A distinct shift in wellbore fracture stimulation events has occurred within the Western Canadian Sedimentary Basin (WCSB) over the last 5 years. New designs, commonly referred to as "increased fracture intensity designs," are characterized by an increased number of fracture stages, decreased fracture spacing, and resulting increases in water and proppant required per stimulation. Existing technology applied in increased fracture intensity designs include: Open Hole Ball and Seat technology, Coil Activated sleeves, Plug and Perforating, as well as hybrid designs that combine several technologies.

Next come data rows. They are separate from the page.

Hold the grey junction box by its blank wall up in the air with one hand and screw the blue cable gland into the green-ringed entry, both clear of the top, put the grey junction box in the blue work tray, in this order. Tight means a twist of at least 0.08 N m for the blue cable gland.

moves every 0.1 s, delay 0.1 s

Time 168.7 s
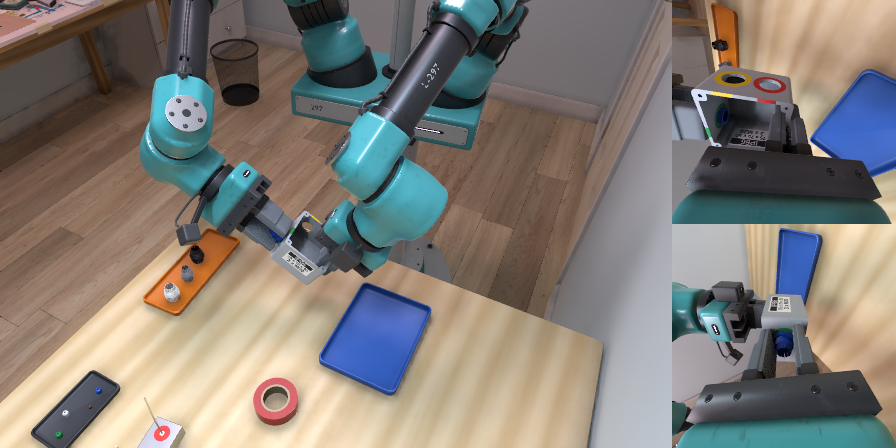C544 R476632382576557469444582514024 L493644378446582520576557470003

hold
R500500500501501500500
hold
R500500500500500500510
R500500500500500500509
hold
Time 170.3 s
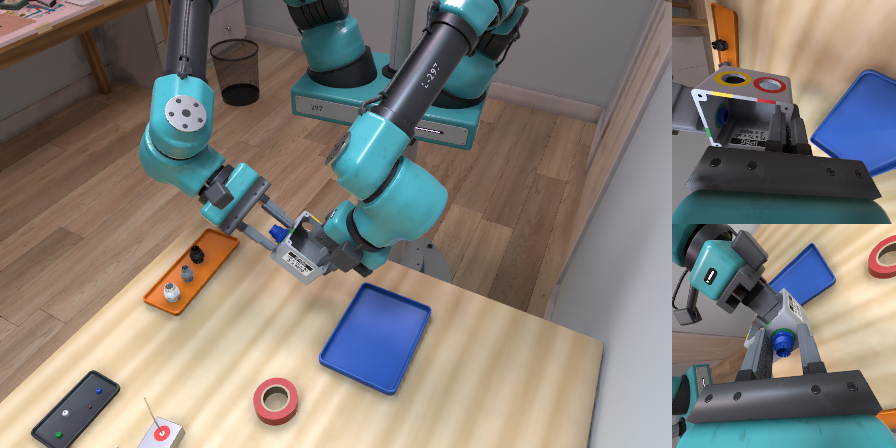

Increased fracture intensity designs have contributed to improved production rates and increased reserves and, as a result, have quickly become the preferred approach to hydraulic fracture stimulation of the reservoir. Promising hydraulic fracture designs and decreased spacing designs run the risk of being applied broadly without discrimination.

Without proper retrospective or hindsight, there is a risk of over applying this new approach with false assurances of its success rates. It is therefore important to determine whether and at what point increasing fracture intensity generates diminishing returns.

This paper provides 3 retrospective case studies within the regions of the greater Montney and Cardium formations where increased fracture intensity designs have led to decreased well production as well as decreased reserve allocation. We further examine the various components of increased fracture intensity designs to pinpoint areas where design optimization may have prevented these outcomes.